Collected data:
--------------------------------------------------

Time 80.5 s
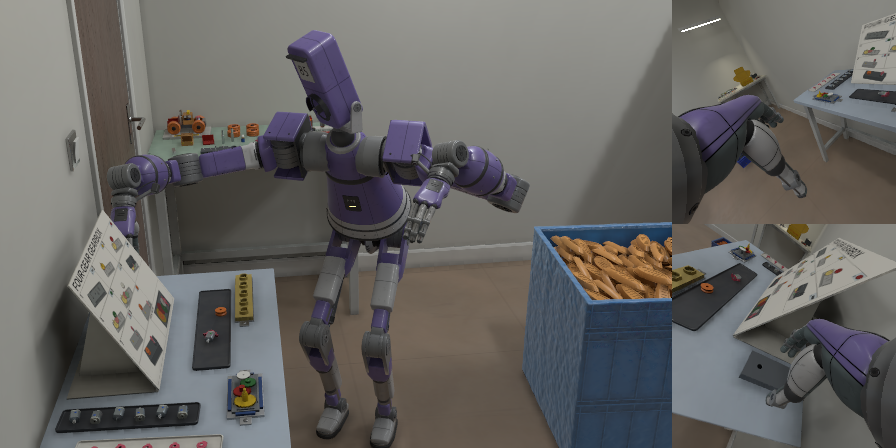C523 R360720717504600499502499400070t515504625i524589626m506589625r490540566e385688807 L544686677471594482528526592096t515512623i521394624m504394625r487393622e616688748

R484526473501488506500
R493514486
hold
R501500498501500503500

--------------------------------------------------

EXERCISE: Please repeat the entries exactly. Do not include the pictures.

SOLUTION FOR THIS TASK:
Time 80.5 s
C523 R360720717504600499502499400070t515504625i524589626m506589625r490540566e385688807 L544686677471594482528526592096t515512623i521394624m504394625r487393622e616688748

R484526473501488506500
R493514486
hold
R501500498501500503500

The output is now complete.